Celui-ci a été construit en 2017 au moment de la deuxième phase d’agrandissement du troupeau, quand le troisième robot a été installé. « Il fallait revoir l’organisation, ce n’était plus possible de faire comme avant », souligne Lorry. Il a conçu lui-même le plan en s’inspirant de ses voyages à l'étranger. Notamment d'un élevage allemand de 3 000 vaches qui fonctionnait avec un manager et des salariés et disposait d'un bâtiment TMF (transition management facilities). Il répond à deux objectifs. Le premier est de permettre à une personne seule de faire le travail " sans se prendre la tête " et de se faire remplacer sans que cela ait d’impact sur la qualité du travail. Le deuxième est d’assurer le confort des animaux et de faire en sorte qu’ils ne cumulent pas plusieurs stress en même temps.

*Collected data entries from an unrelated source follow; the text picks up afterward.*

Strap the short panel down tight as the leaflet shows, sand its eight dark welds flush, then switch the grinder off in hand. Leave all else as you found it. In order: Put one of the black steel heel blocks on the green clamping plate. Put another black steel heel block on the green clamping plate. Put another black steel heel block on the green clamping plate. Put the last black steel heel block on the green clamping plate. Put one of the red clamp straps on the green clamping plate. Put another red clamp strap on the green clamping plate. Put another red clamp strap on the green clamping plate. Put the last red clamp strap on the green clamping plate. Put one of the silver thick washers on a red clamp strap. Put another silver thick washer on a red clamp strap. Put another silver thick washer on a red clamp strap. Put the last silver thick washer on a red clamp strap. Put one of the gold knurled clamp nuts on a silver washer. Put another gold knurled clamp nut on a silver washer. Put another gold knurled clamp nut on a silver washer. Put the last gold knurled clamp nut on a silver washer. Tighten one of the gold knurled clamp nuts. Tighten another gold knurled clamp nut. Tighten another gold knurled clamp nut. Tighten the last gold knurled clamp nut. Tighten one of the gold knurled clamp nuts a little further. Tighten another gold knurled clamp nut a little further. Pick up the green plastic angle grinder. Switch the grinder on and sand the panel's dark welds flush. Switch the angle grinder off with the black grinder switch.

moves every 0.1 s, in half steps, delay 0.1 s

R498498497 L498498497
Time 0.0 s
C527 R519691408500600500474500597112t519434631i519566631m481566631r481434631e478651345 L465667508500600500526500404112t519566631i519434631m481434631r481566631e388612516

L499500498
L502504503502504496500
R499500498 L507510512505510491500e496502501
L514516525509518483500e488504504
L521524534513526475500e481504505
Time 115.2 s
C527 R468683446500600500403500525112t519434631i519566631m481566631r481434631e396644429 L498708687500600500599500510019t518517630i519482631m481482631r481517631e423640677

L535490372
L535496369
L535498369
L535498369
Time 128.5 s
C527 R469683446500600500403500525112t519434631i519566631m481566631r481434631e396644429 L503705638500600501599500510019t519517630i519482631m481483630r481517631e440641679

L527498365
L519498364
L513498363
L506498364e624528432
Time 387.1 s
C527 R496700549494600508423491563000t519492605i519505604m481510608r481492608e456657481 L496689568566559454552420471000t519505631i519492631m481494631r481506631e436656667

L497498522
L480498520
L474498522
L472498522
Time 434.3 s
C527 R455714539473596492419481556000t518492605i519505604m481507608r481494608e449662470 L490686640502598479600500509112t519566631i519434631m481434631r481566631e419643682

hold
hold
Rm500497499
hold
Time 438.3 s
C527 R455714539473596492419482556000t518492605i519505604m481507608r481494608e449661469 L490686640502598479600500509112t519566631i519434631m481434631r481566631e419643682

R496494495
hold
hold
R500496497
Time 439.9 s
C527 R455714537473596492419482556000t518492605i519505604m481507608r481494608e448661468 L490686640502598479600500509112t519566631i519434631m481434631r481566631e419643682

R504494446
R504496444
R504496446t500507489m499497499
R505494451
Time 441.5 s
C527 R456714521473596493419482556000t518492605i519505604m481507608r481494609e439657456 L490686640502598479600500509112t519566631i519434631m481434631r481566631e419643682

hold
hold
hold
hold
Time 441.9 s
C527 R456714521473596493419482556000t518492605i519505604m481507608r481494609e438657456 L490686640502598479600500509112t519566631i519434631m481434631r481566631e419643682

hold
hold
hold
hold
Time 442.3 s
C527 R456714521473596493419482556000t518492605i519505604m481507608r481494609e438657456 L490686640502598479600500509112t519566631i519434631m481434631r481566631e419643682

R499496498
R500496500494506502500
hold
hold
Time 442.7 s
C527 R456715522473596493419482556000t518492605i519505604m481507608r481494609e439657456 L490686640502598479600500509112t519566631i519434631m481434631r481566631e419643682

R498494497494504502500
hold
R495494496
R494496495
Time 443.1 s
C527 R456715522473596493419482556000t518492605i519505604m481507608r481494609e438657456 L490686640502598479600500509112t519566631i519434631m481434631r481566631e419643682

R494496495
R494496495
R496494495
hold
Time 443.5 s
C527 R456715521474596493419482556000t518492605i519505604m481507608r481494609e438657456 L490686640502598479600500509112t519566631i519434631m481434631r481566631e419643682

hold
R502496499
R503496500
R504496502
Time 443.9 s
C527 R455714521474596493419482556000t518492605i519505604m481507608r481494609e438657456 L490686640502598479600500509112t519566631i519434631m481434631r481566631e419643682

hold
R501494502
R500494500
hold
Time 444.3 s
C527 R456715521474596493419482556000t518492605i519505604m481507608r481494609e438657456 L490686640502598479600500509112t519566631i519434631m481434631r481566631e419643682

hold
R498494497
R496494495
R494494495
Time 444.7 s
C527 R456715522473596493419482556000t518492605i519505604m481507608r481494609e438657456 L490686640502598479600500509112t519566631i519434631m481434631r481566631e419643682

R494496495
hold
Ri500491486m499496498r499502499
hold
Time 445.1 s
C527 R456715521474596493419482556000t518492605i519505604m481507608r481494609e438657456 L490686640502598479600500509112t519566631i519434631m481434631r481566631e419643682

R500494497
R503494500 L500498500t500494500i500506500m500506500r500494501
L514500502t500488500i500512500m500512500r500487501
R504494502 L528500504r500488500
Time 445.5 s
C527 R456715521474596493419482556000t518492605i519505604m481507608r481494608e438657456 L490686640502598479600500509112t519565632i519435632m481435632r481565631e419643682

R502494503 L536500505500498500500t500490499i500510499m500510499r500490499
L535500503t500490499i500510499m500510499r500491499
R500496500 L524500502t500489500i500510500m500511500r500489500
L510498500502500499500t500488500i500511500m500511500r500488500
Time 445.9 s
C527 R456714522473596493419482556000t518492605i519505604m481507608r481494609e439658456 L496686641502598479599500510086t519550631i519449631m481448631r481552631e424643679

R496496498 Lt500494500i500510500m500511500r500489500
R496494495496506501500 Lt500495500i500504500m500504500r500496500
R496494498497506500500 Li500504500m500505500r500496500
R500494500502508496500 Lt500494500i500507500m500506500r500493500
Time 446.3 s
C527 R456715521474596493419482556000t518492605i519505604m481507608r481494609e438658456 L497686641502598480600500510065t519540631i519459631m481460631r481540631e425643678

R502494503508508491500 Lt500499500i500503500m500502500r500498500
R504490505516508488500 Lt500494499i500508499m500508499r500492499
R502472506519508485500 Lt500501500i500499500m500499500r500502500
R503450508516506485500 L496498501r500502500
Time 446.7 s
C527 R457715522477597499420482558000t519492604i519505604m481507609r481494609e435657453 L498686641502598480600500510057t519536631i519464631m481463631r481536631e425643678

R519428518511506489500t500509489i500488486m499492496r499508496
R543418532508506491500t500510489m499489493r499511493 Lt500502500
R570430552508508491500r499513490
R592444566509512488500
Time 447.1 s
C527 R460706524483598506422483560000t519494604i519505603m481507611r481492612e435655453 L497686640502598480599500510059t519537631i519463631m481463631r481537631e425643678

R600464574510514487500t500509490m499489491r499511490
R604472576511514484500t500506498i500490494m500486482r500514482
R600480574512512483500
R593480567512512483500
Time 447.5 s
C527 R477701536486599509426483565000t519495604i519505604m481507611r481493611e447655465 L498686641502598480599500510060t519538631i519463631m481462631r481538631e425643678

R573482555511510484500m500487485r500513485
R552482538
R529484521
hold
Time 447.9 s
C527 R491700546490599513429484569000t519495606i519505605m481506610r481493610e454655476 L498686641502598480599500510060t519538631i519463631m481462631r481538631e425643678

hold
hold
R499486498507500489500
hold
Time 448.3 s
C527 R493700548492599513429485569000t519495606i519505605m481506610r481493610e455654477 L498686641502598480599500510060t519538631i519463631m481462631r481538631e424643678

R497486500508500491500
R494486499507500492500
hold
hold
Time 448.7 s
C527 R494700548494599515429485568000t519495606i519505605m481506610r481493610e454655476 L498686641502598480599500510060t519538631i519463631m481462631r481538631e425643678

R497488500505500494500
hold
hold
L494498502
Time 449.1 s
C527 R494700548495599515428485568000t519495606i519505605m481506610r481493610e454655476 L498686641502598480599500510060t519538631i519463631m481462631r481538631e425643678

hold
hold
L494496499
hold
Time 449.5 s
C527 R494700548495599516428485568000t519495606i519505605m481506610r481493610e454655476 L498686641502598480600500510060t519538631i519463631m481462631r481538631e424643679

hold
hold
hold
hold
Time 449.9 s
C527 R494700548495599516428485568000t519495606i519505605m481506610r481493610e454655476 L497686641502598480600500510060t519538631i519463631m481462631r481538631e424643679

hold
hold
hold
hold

Se faire remplacer sans impact sur le travail

 

 

 
Au premier plan, la case de préparation au vêlage des génisses, puis les deux cases de préparation au vêlage des vaches. © A. Conté

Le bâtiment est ouvert sur le long pan orienté sud-est et sur une partie des pignons. Côté sud-est, sur une dalle bétonnée non couverte, sont installées des niches pour les génisses en post-sevrage avec courette : elles y sont logées par deux ou trois jusqu’à environ l’âge de 4 mois. Elles sont transférées dans ce bâtiment une semaine après leur sevrage (effectué sur trois semaines) pour les perturber le moins possible. Et continuent à recevoir la ration sèche ‘maison’ qu’elles avaient avant sevrage (une ration fine à base de paille-maïs grain-coques de soja-tourteau de soja-minéral). Cette ration est préparée pour la semaine et stockée à l’entrée du bâtiment. Toute la conduite alimentaire des phases à risques est pilotée et suivie par Philippe Arzul (Vitalac) par des contrôles mensuels (analyse de fourrages, contrôles sur sang et urines, suivi des événements sanitaires). Dans le prolongement des niches des génisses en post-sevrage, une dizaine de niches individuelles hébergent les petits veaux mâles avant leur départ de la ferme. « Ils restent ainsi à l’écart de la stabulation des vaches en lactation : cela permet d’éviter que les chauffeurs des camions n'entrent dans l’élevage laitier », précise Lorry.

 

 
Quand les génisses passent en case collective, à 4 mois, elles continuent à recevoir pendant deux mois la même ration sèche (à droite), puis passent à la ration mélangée. Un stress à la fois ! © A. Conté

 

Au bout de quatre mois, les génisses passent de l’autre côté du couloir d’alimentation, où se trouvent huit cases paillées de 6 mètres sur 12. Elles continuent à recevoir la même ration sèche pendant deux mois. Au bout de deux mois, le lot avance d’une case et passe en ration mélangée. La transition alimentaire se fait ainsi en douceur et sous surveillance. Cette nouvelle ration, composée de paille, foin, ensilage de maïs, soja et minéral, est elle aussi hâchée finement pour éviter le tri et favoriser l’ingestion. Trois cases sont dédiées aux génisses de 4 à 10 mois. À 10 mois, une fois passés la période à risque de postsevrage et le changement alimentaire, elles sont transférées dans un autre bâtiment à logettes. Ce qui a l’avantage de les habituer à ce type de couchage et de durcir leurs onglons. Elles reviennent dans le bâtiment  en moyenne à 22 mois pour la préparation au vêlage, une nouvelle période sous haute surveillance.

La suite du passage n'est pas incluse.